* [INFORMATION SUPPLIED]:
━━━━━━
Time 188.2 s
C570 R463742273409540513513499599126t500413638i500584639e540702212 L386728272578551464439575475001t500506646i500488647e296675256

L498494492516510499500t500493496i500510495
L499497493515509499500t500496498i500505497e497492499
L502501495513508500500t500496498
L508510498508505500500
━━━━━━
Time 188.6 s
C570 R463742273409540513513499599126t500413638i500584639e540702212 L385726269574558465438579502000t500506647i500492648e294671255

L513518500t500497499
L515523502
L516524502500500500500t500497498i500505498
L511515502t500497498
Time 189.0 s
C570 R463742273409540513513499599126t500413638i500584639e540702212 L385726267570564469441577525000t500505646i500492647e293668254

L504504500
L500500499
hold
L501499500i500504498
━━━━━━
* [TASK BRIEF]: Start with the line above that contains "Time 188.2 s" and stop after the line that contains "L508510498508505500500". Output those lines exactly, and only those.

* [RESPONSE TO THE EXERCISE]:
Time 188.2 s
C570 R463742273409540513513499599126t500413638i500584639e540702212 L386728272578551464439575475001t500506646i500488647e296675256

L498494492516510499500t500493496i500510495
L499497493515509499500t500496498i500505497e497492499
L502501495513508500500t500496498
L508510498508505500500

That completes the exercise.